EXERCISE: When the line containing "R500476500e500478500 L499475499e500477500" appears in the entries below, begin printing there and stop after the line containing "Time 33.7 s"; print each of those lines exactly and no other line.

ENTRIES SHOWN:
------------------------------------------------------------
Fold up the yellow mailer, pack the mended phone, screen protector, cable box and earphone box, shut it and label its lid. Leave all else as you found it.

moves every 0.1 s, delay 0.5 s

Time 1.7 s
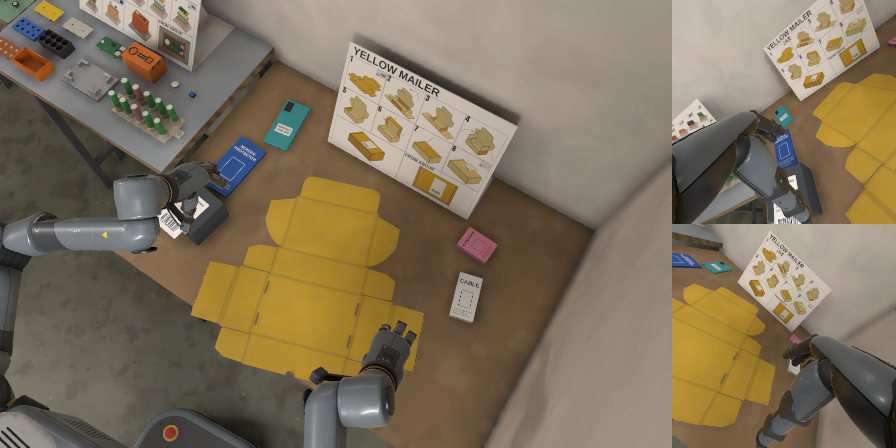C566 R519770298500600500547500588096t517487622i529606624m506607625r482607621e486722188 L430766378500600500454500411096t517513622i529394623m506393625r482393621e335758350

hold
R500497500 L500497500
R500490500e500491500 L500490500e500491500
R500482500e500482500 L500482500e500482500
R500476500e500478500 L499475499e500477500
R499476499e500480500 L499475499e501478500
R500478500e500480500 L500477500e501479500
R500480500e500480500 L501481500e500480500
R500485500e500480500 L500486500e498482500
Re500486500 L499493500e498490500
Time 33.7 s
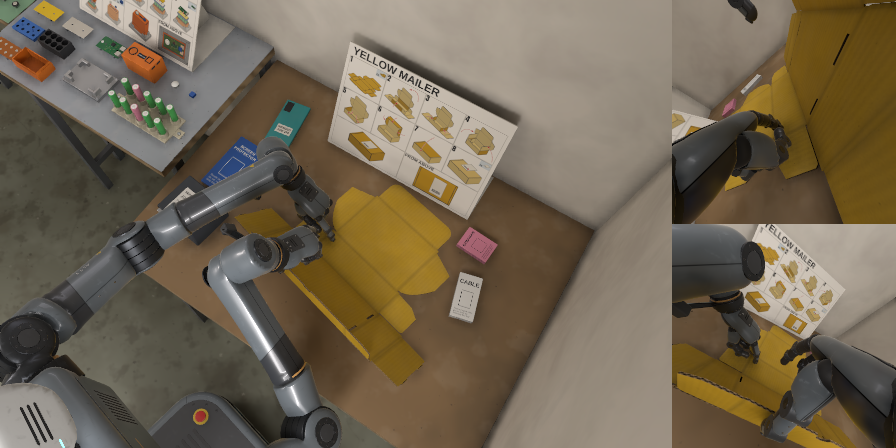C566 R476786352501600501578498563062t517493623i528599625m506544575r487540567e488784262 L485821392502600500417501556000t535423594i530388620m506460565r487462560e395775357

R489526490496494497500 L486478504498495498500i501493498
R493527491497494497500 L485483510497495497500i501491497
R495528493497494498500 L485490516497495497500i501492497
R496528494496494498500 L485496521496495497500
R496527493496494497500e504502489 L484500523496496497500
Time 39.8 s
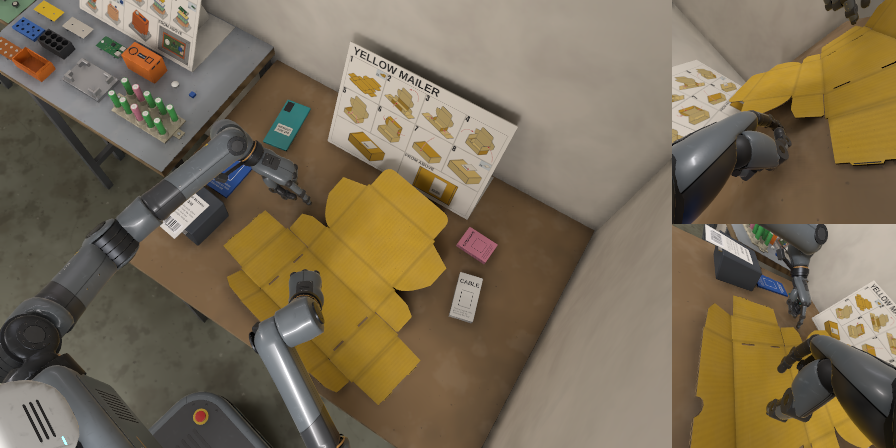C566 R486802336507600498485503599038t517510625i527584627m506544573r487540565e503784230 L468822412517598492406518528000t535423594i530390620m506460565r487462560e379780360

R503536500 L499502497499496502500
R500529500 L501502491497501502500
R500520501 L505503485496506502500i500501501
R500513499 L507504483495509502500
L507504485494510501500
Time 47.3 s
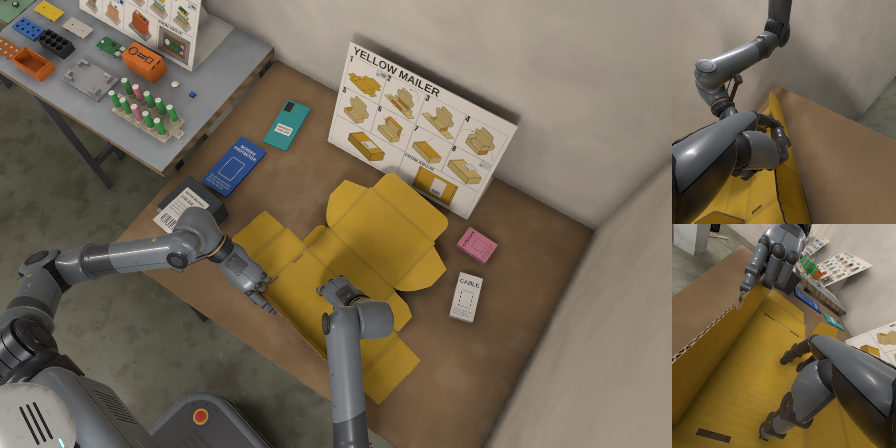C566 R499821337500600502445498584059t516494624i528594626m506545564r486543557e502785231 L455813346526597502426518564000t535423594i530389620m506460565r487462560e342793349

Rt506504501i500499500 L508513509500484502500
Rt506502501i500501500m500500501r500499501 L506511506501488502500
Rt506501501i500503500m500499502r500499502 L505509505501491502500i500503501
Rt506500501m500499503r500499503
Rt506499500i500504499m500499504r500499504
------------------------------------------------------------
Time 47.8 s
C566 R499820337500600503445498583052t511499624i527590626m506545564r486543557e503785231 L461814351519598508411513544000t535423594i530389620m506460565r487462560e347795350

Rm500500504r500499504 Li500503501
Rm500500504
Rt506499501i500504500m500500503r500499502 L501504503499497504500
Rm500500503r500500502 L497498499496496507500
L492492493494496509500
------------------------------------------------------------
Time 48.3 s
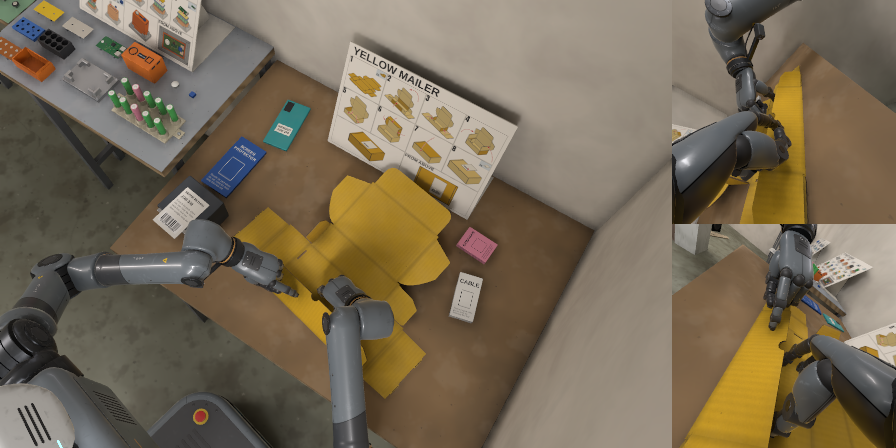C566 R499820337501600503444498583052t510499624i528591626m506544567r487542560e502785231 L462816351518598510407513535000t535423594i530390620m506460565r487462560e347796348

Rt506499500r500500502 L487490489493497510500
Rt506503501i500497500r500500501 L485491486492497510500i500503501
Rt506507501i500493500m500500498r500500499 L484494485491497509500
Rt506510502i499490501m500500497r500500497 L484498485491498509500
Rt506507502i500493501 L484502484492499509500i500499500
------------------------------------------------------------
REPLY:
R500476500e500478500 L499475499e500477500
R499476499e500480500 L499475499e501478500
R500478500e500480500 L500477500e501479500
R500480500e500480500 L501481500e500480500
R500485500e500480500 L500486500e498482500
Re500486500 L499493500e498490500
Time 33.7 s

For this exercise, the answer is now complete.